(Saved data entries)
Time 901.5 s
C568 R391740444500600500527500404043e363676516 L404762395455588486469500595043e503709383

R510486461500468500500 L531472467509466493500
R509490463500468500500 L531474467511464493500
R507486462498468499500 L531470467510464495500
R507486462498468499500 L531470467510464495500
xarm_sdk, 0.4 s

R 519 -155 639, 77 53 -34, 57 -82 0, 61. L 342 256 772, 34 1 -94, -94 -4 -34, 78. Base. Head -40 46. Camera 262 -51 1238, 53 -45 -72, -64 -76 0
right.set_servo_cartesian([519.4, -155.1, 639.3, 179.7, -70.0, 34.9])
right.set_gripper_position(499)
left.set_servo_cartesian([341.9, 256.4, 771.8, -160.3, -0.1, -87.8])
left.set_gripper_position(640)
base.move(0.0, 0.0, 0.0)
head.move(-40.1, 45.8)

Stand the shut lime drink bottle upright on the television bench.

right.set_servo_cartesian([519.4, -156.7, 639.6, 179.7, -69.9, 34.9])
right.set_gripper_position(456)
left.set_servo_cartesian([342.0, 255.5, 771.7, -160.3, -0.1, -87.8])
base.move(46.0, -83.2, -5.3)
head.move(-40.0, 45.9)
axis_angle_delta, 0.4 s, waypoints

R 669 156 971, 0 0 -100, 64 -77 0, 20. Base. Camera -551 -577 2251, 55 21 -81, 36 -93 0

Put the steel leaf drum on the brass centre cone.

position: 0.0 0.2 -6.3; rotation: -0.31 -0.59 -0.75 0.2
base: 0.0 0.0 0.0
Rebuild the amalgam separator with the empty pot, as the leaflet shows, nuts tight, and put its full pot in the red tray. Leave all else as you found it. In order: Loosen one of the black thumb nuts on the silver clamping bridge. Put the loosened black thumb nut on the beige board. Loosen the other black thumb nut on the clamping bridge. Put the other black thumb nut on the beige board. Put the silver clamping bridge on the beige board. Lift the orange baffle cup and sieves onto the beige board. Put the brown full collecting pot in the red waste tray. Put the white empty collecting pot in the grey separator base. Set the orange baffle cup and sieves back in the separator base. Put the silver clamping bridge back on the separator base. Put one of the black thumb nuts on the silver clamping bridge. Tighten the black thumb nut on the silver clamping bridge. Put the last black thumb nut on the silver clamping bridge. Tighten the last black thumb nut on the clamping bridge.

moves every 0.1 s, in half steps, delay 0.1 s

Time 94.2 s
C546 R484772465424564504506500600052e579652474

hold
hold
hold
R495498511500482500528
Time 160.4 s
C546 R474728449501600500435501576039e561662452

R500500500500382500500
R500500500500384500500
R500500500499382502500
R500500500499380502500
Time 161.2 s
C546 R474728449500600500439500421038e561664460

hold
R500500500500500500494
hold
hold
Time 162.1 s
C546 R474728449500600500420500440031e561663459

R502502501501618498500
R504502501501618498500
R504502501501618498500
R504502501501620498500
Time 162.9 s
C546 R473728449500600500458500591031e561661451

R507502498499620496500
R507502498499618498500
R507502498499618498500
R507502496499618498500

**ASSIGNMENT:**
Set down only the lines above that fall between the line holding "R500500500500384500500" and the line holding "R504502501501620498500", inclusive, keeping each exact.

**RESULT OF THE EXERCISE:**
R500500500500384500500
R500500500499382502500
R500500500499380502500
Time 161.2 s
C546 R474728449500600500439500421038e561664460

hold
R500500500500500500494
hold
hold
Time 162.1 s
C546 R474728449500600500420500440031e561663459

R502502501501618498500
R504502501501618498500
R504502501501618498500
R504502501501620498500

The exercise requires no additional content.